Counsel for the Secretary for Law appeared under Sec. 122(3) of the Ordinance, to oppose the application. He tendered various documents from the Companies Registry which he says establish that the applicant has been playing a leading role in the formation of Valley Squash Pty. Ltd., and through his wife may be in a position to dominate the affairs of Valley Squash Pty. Ltd.
In an application of a similar kind, under a similar section to the Bankruptcy Act, Street J. (as he then was) of the New South Wales Supreme Court, enunciated in regard to that section - "... an applicant who comes to the Court seeking leave must bear the onus of establishing that the general policy of the Legislature laid down in this section ought to be made the subject of an exception in his case. It should be borne in mind that the section is not in any sense a punishment of the bankrupt. Nor should a refusal to grant leave under that section be regarded as punitive. The prohibition is entirely protective, and the power of the Court to grant leave is to be exercised with this consideration in the forefront." (Re Altim Pty. Ltd.[1]).
Street J. considered that a similar approach should be made to Sec. 122, Companies Act 1961 (New South Wales) - a section for practical purposes identical with that of the Papua New Guinea Ordinance. See Re Ferrari Furniture Co. Pty. Ltd.[2]. I am unable to see that any differing approach to the Papua New Guinea Ordinance is called for.
No question has been raised as to the applicant's honesty in general. And I treat his application in the light of one offence only, that of the larceny described, standing in the Sec. 122 scales against him. On perusal of the documentary material tendered by the Secretary for Law and having regard to the fact that the applicant's father William Mullins resides in Australia, I find myself with more than a suspicion that the applicant has been concerned either directly or indirectly with the promotion and management of companies, since he received the warning in March, 1970 as to the illegality of his directorship of M. & E. Plumbing Pty. Ltd. I note that the affidavits in his support are from directors of companies with which he and M. & E. Plumbing Pty. Ltd. are associated, and that the companies of which he now seeks to be appointed director all have dealings with the public. There is nothing disclosed in the affairs of any of the three companies or of the applicant personally, which suggests any kind of necessity that the applicant be freed from his statutory fetters (to use Street J.'s phrase).

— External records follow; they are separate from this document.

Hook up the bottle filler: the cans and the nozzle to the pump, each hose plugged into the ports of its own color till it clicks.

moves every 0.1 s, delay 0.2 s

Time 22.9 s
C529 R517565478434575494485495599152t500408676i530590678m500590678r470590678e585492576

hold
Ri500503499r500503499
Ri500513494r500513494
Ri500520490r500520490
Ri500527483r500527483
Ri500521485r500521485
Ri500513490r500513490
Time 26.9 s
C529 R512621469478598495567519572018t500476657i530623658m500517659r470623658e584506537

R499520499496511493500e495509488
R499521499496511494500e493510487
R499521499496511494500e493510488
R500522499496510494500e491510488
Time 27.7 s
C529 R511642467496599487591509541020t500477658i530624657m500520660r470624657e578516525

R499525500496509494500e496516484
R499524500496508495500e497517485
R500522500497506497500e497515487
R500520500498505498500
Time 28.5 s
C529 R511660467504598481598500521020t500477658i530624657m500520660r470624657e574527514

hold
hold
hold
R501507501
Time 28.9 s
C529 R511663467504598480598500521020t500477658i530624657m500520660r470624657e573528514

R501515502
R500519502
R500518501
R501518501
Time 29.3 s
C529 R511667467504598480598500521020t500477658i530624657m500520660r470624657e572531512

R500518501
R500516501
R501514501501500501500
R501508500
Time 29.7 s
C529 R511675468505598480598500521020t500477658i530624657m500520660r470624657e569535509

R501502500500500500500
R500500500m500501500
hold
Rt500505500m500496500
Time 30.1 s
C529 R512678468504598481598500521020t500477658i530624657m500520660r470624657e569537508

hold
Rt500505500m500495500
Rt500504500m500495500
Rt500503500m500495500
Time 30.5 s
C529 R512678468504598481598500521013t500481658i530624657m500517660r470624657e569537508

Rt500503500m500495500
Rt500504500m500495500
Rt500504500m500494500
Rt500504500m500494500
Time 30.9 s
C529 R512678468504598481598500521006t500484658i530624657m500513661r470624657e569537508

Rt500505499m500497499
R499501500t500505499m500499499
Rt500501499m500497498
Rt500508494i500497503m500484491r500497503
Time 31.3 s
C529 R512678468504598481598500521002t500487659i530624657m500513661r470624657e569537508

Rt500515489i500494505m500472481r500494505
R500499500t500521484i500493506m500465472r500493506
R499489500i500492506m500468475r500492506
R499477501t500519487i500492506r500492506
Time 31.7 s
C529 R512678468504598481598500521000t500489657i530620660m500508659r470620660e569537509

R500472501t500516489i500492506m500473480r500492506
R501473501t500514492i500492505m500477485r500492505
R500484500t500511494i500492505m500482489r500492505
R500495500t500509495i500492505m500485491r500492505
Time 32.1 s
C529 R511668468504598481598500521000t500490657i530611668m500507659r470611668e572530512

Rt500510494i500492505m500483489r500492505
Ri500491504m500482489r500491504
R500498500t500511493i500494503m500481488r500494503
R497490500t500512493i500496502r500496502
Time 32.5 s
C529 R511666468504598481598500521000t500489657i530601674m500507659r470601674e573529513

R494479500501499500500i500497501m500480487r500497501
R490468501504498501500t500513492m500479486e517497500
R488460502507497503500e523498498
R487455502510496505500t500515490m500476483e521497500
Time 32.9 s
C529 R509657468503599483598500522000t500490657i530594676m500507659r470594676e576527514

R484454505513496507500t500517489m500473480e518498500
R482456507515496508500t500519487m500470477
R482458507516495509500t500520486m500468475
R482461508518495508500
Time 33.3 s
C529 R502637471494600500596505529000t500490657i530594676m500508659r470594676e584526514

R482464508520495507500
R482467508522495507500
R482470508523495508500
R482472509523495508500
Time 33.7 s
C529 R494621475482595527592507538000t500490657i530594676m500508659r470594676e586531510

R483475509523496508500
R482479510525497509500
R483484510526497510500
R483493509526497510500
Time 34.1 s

The legislative policy is clear, and this Court should not lightly set aside the Sec. 122 disentitlement. Having regard to all the circumstances, I consider the applicant has not discharged the onus of establishing a sufficient case to permit of my working an exception to the clear legislative policy for protection of the public. I dismiss the application and I propose to order that the applicant should pay the respondent Secretary's costs in the application.
_________________
Solicitor for the Applicant: Messrs. McCubbery Train Love & Thomas.